Structured output parsing
If you are using JSON mode or structured outputs, you cannot parse the result until it is complete. Streaming has no benefit here — you receive fragments of JSON that you cannot use until the full object arrives. Use the non-streaming API.
Short responses
For responses under 50 tokens — one-word answers, classifications, simple extractions — the overhead of setting up and managing a stream outweighs any UX benefit. The total latency is often lower without streaming.
Downstream processing required before display
If your application needs to post-process, validate, or transform the complete response before showing it to the user, streaming provides no benefit and adds complexity. Render-then-display is simpler than stream-and-transform.

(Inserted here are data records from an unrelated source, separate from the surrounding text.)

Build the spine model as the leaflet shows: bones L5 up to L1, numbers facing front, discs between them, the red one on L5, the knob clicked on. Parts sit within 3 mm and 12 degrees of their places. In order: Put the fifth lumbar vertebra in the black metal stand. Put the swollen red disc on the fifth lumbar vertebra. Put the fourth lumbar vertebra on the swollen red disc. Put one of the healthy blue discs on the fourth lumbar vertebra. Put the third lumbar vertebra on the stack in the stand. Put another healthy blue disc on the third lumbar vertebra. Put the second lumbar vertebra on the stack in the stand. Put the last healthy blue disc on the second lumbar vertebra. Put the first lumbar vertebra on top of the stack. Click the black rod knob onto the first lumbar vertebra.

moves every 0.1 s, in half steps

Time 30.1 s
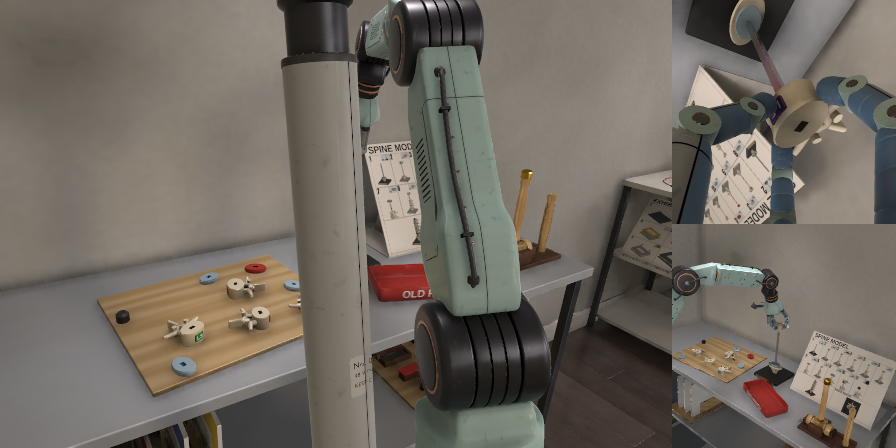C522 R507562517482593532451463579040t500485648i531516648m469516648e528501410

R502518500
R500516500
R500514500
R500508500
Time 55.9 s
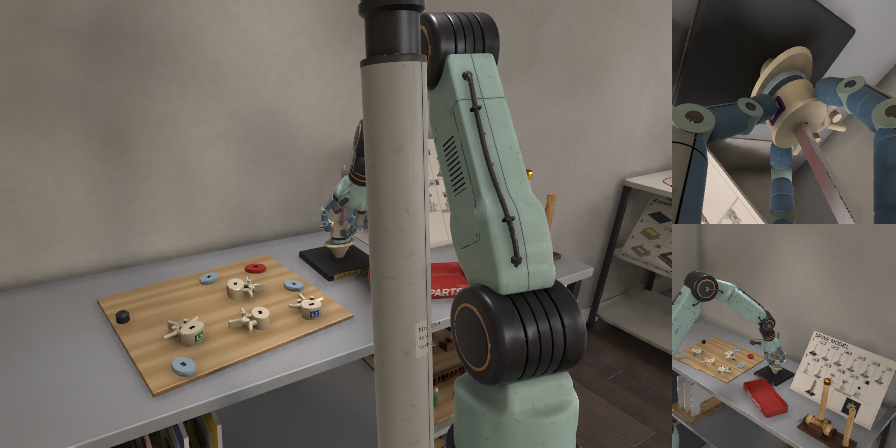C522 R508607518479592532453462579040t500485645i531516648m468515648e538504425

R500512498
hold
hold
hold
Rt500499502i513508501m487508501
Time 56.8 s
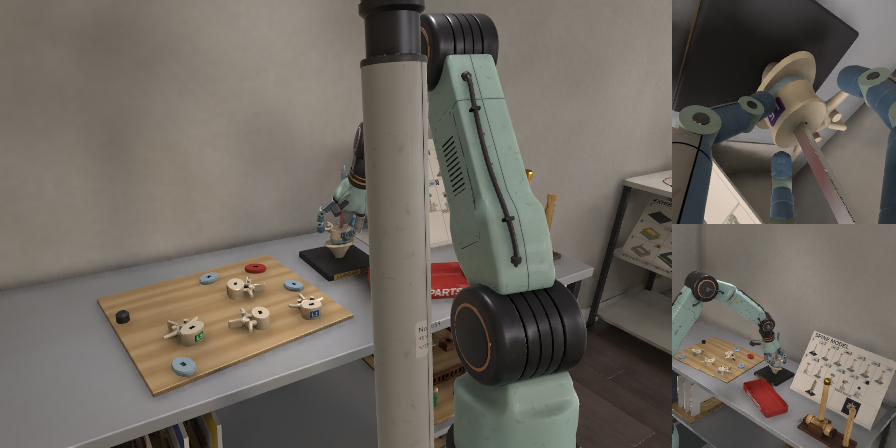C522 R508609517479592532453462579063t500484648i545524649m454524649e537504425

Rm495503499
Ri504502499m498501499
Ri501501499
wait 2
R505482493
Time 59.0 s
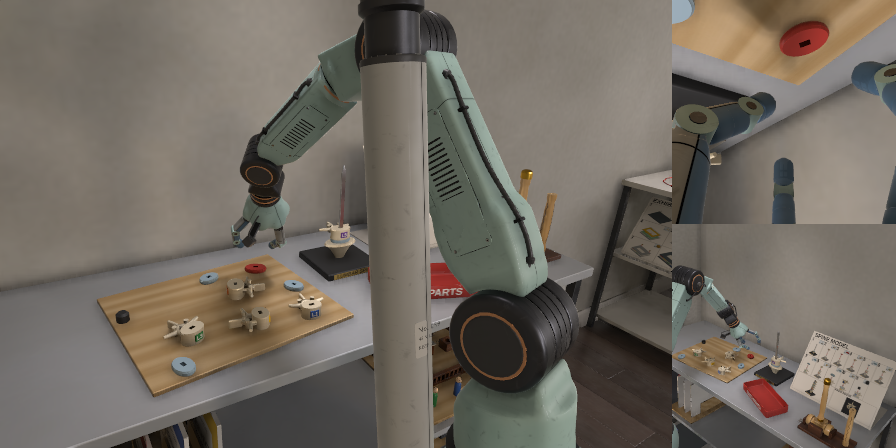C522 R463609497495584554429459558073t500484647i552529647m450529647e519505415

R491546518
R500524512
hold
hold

Streaming is table stakes for chat UIs
Any chat interface that waits for a full response before displaying it will feel broken to modern users. Streaming is the expected behavior. Implement it from the start rather than retrofitting — the streaming code path is different enough from synchronous that a rewrite is often faster than adapting existing code.